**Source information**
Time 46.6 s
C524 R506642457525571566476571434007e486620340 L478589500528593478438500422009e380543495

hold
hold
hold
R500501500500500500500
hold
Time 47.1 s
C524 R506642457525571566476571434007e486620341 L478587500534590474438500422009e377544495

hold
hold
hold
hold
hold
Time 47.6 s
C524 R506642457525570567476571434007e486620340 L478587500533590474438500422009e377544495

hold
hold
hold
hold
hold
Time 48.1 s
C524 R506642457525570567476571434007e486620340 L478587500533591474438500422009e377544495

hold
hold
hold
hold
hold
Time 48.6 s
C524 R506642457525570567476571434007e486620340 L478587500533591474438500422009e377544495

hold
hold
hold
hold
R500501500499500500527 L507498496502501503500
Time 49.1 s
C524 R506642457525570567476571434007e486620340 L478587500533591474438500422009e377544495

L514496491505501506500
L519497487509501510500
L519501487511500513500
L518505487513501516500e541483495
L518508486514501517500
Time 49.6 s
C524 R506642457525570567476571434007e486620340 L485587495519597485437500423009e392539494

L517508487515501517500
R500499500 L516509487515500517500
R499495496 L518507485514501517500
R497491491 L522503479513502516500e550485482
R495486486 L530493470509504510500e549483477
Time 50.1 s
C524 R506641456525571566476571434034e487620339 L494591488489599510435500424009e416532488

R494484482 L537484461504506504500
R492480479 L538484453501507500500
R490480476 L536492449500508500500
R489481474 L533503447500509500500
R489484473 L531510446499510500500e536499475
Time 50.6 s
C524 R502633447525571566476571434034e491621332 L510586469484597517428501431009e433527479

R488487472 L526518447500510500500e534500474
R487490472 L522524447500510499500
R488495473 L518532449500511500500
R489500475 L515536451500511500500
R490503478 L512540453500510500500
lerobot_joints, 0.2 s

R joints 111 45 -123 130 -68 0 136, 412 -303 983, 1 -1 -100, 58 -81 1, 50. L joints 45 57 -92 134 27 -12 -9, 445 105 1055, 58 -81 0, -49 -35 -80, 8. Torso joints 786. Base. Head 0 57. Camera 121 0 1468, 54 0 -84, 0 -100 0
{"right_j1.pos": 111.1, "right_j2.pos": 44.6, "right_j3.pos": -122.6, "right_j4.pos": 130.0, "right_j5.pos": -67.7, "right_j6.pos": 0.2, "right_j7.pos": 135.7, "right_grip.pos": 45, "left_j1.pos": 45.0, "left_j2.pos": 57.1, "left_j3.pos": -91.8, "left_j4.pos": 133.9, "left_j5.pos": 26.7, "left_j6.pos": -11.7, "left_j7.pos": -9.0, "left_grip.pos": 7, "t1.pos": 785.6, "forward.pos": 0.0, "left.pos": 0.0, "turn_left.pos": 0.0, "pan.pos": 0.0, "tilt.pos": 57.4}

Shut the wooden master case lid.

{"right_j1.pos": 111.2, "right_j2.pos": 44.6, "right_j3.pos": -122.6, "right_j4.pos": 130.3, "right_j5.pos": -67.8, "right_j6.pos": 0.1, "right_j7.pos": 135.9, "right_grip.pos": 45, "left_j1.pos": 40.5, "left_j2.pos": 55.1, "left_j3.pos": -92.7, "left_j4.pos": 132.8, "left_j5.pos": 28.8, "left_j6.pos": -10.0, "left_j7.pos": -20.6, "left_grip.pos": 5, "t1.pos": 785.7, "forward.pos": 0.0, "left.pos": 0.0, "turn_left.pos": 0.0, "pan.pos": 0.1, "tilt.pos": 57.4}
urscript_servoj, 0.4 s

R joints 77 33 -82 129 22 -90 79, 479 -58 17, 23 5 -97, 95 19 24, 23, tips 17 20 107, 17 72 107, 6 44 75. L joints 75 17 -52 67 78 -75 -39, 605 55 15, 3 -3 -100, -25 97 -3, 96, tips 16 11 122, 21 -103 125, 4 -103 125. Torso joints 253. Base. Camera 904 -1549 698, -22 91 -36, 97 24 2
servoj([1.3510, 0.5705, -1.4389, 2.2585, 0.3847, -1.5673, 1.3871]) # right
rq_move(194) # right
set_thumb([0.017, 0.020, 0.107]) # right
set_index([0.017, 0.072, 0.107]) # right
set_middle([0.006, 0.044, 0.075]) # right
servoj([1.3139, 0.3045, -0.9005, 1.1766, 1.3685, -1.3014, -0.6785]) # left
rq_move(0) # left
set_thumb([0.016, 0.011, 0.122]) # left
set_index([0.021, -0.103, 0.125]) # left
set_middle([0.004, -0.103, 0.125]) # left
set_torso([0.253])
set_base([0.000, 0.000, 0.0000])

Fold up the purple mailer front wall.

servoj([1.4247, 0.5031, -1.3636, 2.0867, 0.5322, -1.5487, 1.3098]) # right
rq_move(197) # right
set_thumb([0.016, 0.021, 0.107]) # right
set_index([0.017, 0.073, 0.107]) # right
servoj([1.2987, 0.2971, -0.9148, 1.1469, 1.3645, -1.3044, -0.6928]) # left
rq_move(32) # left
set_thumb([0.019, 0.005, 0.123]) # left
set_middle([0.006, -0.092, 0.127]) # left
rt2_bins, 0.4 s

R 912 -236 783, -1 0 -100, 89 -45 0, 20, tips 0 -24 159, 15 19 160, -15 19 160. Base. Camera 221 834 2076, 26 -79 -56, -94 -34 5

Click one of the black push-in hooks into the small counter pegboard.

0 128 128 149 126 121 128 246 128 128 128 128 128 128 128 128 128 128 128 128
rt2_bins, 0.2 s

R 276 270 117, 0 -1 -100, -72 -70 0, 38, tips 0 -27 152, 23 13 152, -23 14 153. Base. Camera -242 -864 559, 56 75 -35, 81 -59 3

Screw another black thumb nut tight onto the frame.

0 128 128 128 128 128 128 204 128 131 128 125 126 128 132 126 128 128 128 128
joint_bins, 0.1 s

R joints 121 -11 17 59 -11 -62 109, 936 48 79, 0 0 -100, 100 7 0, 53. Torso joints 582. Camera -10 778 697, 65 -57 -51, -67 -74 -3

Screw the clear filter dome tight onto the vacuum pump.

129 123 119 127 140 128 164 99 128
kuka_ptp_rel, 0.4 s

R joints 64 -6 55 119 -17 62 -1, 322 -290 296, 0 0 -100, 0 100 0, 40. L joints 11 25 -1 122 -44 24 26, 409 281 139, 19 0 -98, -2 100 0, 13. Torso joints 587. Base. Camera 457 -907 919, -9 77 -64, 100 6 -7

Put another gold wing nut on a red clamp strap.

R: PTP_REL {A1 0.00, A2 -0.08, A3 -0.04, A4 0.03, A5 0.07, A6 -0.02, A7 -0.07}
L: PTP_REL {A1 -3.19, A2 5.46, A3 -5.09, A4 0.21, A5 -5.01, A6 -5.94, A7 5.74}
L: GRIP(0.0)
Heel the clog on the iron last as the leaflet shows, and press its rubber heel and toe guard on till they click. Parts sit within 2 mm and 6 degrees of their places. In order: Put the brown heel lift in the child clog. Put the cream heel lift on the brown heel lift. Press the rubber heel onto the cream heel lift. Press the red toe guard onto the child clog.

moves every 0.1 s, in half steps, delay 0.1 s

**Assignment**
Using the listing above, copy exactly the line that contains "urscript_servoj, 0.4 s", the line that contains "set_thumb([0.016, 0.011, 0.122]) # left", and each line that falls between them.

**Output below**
urscript_servoj, 0.4 s

R joints 77 33 -82 129 22 -90 79, 479 -58 17, 23 5 -97, 95 19 24, 23, tips 17 20 107, 17 72 107, 6 44 75. L joints 75 17 -52 67 78 -75 -39, 605 55 15, 3 -3 -100, -25 97 -3, 96, tips 16 11 122, 21 -103 125, 4 -103 125. Torso joints 253. Base. Camera 904 -1549 698, -22 91 -36, 97 24 2
servoj([1.3510, 0.5705, -1.4389, 2.2585, 0.3847, -1.5673, 1.3871]) # right
rq_move(194) # right
set_thumb([0.017, 0.020, 0.107]) # right
set_index([0.017, 0.072, 0.107]) # right
set_middle([0.006, 0.044, 0.075]) # right
servoj([1.3139, 0.3045, -0.9005, 1.1766, 1.3685, -1.3014, -0.6785]) # left
rq_move(0) # left
set_thumb([0.016, 0.011, 0.122]) # left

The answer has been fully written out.